Improving healthcare systems and services in the face of population ageing: policy considerations for low- and middle-income countries.

机构信息

Delta State University Teaching Hospital, Oghara, Delta State, Nigeria.

出版信息

Pan Afr Med J. 2022 Dec 13;43:190. doi: 10.11604/pamj.2022.43.190.30562. eCollection 2022.

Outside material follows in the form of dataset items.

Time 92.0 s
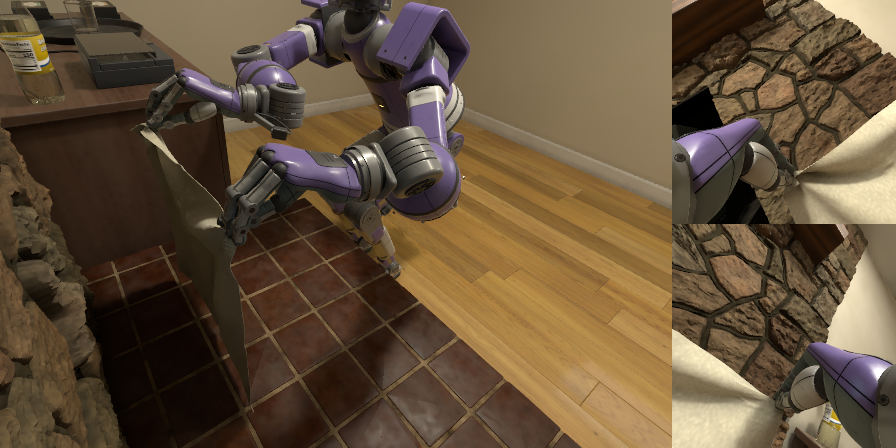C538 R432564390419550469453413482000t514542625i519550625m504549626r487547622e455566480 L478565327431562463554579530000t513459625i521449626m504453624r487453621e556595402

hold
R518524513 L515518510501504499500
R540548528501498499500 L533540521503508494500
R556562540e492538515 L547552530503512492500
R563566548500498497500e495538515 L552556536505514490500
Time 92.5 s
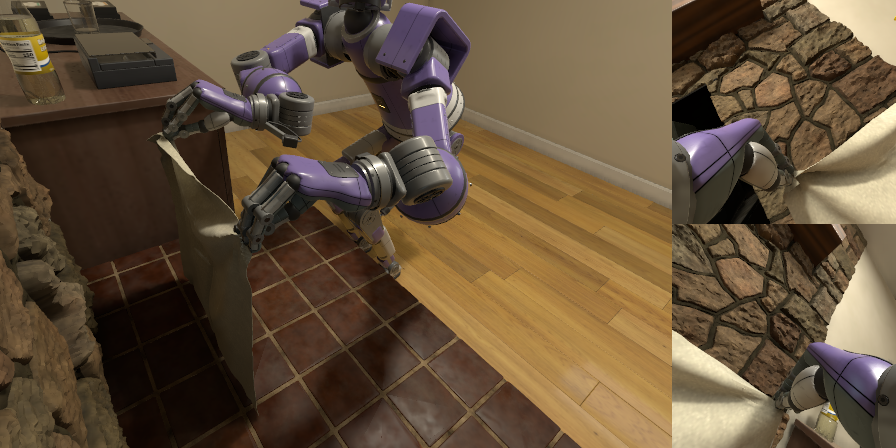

DOI:10.11604/pamj.2022.43.190.30562
PMID:36915415
原文链接:https://pmc.ncbi.nlm.nih.gov/articles/PMC10007702/
Abstract

Worldwide, the proportion and absolute numbers of over 60-year-olds in the population is rising: it was 1 billion in 2019 and is expected to get to 1.4 billion in 2030 and 2.1 billion by 2050, with the progression being more pronounced in developing countries. Degenerative and non-communicable diseases are more common with ageing, which means they would become the major disease problems for countries. Long-term care poses financial risks to individuals/families and governments. These warrant urgent policy and structural adjustments of health systems in low- and middle-income countries to cater for the probable change in health needs and make their society more age-sensitive. There is the need for policymakers to begin to change focus from traditional models of healthcare delivery and give more attention to aged care and create separate financing mechanisms/programmes for the elderly, most of whom are already unemployed, to protect them from the effects of cream-skimming by private health insurers. Informed decisions on healthcare purchasing can be made using Economic Evaluation, as well as Programme Budgeting and Marginal Analysis, a presentation of discrete categories of healthcare expenditure (specialties, disease-groups, etc.) and the resources appropriated to each as an aid to reviewing subsequent resource allocation. Reforms in healthcare financing should pay particular attention to the elderly considering that technical efficiency concerns of the private sector may mean that they are discriminated against. There is need for retraining/reorientation of health workers on identification and comprehensive management of NCDs, including palliative care, in a culturally competent way, on the essence of shifting from an acute care model to a chronic care model, and on providing services to people within defined catchment areas.

摘要

全球范围内,人口中 60 岁以上人口的比例和绝对数量都在增加:2019 年为 10 亿,预计到 2030 年将达到 14 亿,到 2050 年将达到 21 亿,发展中国家的增长更为明显。随着年龄的增长,退行性和非传染性疾病更为常见,这意味着它们将成为各国的主要疾病问题。长期护理对个人/家庭和政府构成财务风险。这些都需要中低收入国家的卫生系统紧急进行政策和结构调整,以满足可能的健康需求变化,并使社会更加关注老龄化问题。政策制定者需要开始改变传统的医疗保健提供模式,更加关注老年护理,并为大多数已经失业的老年人建立单独的融资机制/计划,以保护他们免受私人医疗保险机构的“择优录取”影响。可以使用经济评估、方案预算编制和边际分析来做出明智的医疗保健采购决策,这是对医疗保健支出的离散类别(专业、疾病组等)和分配给每个类别的资源的展示,以帮助审查随后的资源分配。医疗保健融资改革应特别关注老年人,因为私营部门的技术效率问题可能意味着他们受到歧视。有必要对卫生工作者进行再培训/重新定位,以便他们能够以文化上合适的方式识别和全面管理非传染性疾病,包括姑息治疗,从急性护理模式转向慢性护理模式的本质,以及在规定的服务范围内为人们提供服务。